INVENCIÓN (HALLAZGO) DE LA SANTA CRUZ

Quien no carga con su cruz y me sigue no es digno de mí. (Mateo 10, 38)

Hallazgo y Ostensión de la Santa Cruz

El emperador Constantino había visto una cruz en el cielo, en la cual estaban escritas estas palabras: CON ESTE SIGNO VENCERÁS; en efecto, derrotó totalmente al tirano Majencio. Santa Elena, su madre, en agradecimiento de este favor, dispuso se hiciesen búsquedas en Jerusalén para dar con la verdadera cruz. Descubriéronse tres. Un milagro dio a conocer con certeza cuál era aquélla de la que pendiera el precio de nuestra redención. La santa hízole construir un templo magnífico. Hoy celebra la Iglesia el hallazgo o invención de este adorable tesoro.

MEDITACIÓN SOBRE TRES CLASES DE PERSONAS QUE ENCUENTRAN LA CRUZ

I. Algunas personas se empeñan en evitar las cruces, pero sin poder lograrlo: son los pecadores y los voluptuosos. Siempre en busca de placeres, no encuentran en su camino sino tristeza y aflicción de espíritu. ¿Por qué esto? Porque el hombre que no busca a Dios jamás está contento; sus deseos y sus pasiones lo atormentan, y Dios mismo se complace en enviarle sufrimientos para desasirlo de las creaturas y volverlo a Él. El pecador no puede ser dichoso, porque donde no hay virtud no hay verdadera dicha (Salviano).
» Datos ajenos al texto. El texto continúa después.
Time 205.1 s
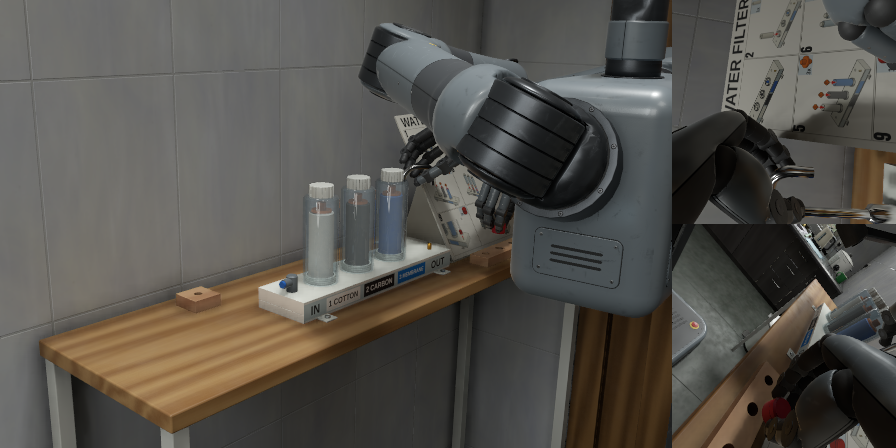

II. Otros hay que buscan las cruces y las mortificaciones y que, en efecto, las encuentran. Es lo que sucede a los que comienzan a servir a Dios; no tienen todavía bastante valor ni suficiente amor de Dios que les haga encontrar dulces y agradables las aflicciones: sienten aún las asperezas y la amargura. ¡Dichosos si continúan en este arduo ejercicio de la mortificación sin desanimarse!

III. Las almas santas buscan las cruces con diligencia, pero no las encuentran. San Francisco Javier las deseó en aumento progresivo; pidió Santa Teresa padecer o morir; y, como San Pablo, superabundaron de gozo en medio de sus aflicciones. Es que el prolongado sufrimiento, su amor a Dios y el consuelo que el Señor difunde en sus almas, los hace felices en este mundo mientras ellos buscan la felicidad del cielo. Persiguen la dicha y ya son dichosos; la buscan y ya la encontraron (San Euquerio).

El amor a la cruz. Orad por los infieles.

ORACIÓN
Oh Dios, que en el hallazgo maravilloso de vuestra cruz salutífera, habéis renovado los milagros de vuestra Pasión, haced que adquiramos, por el valor de este árbol de vida, la recompensa de la vida eterna. Por J. C. N. S. Amén.